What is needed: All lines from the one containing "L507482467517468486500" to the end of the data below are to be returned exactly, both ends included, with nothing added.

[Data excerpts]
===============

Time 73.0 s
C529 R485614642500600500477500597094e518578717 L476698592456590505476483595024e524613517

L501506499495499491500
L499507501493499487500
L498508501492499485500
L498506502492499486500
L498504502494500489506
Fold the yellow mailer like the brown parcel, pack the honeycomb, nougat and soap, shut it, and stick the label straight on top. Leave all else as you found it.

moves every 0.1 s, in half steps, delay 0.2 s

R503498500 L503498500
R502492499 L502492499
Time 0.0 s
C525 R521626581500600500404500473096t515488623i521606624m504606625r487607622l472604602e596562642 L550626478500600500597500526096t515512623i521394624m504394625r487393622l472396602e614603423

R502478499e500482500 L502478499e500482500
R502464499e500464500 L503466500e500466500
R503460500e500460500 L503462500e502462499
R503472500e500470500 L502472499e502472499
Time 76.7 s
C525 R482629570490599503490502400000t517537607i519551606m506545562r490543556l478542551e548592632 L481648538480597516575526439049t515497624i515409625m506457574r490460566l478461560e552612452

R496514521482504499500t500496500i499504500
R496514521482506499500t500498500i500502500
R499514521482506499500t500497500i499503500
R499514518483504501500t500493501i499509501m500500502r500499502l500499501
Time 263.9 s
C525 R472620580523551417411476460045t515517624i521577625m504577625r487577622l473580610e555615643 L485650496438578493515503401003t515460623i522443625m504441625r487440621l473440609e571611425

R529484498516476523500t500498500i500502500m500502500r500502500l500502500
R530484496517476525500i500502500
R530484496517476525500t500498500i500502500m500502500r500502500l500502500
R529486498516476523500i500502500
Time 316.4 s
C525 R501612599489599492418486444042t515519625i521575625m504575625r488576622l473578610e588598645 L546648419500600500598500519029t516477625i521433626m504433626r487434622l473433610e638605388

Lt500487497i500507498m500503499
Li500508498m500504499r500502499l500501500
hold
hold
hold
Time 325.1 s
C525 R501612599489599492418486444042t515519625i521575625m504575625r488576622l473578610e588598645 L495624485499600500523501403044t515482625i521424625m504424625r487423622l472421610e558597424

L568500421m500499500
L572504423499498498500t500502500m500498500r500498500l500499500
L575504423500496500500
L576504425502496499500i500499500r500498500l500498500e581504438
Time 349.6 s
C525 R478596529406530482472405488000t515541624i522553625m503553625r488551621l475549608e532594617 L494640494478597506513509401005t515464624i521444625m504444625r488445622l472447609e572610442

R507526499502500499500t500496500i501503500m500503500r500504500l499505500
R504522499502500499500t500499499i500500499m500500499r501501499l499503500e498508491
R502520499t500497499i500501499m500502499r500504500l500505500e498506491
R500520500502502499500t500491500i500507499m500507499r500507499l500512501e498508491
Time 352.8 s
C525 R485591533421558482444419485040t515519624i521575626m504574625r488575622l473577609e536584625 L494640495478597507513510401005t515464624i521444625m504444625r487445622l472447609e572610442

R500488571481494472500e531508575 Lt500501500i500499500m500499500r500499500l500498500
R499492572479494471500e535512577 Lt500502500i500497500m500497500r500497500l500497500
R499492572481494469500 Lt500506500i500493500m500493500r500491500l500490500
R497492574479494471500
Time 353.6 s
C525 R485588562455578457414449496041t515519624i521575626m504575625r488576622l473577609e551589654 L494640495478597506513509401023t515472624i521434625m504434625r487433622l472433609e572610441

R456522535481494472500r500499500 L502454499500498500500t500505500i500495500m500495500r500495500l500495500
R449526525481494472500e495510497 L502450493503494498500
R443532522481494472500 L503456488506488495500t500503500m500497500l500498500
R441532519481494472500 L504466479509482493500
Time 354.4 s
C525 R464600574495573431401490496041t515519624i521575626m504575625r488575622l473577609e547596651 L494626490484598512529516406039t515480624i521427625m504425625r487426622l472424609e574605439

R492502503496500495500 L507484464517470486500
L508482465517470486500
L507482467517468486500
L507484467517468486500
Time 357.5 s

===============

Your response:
L507482467517468486500
L507484467517468486500
Time 357.5 s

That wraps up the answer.